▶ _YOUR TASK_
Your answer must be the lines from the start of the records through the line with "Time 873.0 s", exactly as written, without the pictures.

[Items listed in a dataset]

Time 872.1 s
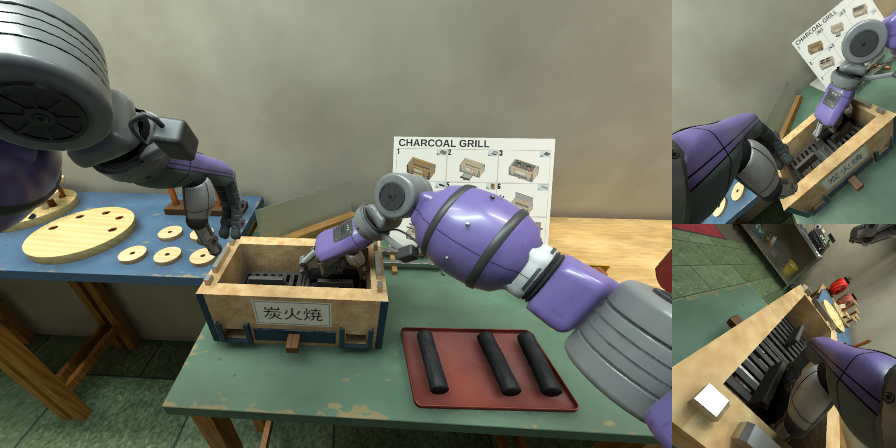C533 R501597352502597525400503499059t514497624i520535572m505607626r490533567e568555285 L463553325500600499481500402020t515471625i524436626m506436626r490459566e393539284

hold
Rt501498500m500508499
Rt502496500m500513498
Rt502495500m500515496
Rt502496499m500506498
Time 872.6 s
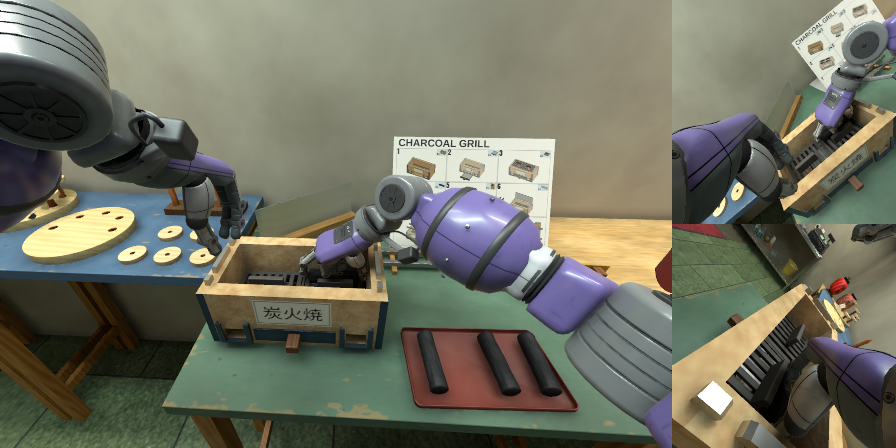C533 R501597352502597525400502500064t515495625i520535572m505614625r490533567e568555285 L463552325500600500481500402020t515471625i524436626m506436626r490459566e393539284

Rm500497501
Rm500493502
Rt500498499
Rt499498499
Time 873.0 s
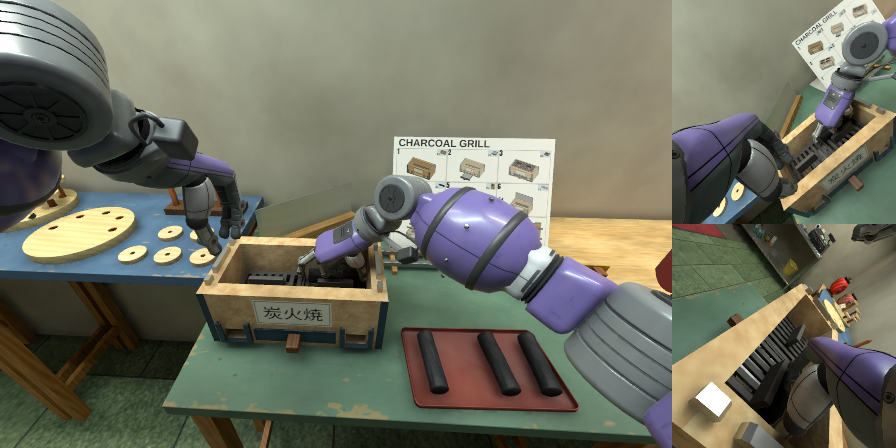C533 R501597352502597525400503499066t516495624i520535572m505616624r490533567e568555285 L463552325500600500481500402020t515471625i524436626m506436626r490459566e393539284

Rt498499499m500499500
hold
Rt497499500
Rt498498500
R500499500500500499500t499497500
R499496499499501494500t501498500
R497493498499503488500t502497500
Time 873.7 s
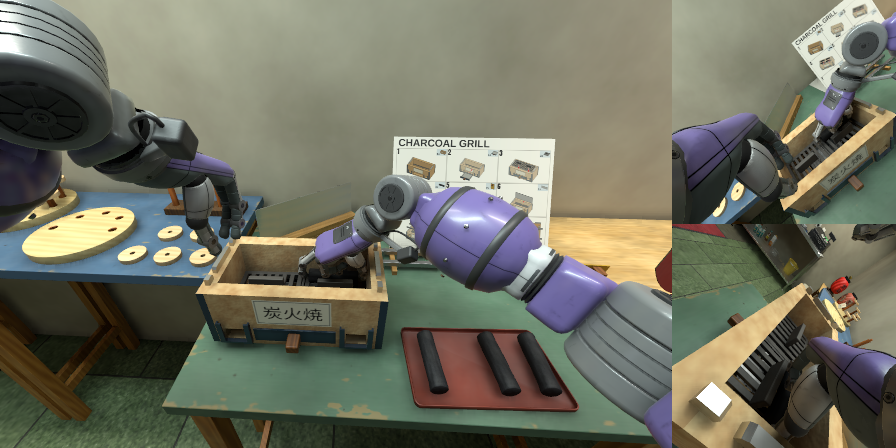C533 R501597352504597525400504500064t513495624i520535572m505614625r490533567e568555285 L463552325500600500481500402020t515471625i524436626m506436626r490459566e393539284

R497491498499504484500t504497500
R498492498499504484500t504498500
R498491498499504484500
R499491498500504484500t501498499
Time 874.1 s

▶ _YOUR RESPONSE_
Time 872.1 s
C533 R501597352502597525400503499059t514497624i520535572m505607626r490533567e568555285 L463553325500600499481500402020t515471625i524436626m506436626r490459566e393539284

hold
Rt501498500m500508499
Rt502496500m500513498
Rt502495500m500515496
Rt502496499m500506498
Time 872.6 s
C533 R501597352502597525400502500064t515495625i520535572m505614625r490533567e568555285 L463552325500600500481500402020t515471625i524436626m506436626r490459566e393539284

Rm500497501
Rm500493502
Rt500498499
Rt499498499
Time 873.0 s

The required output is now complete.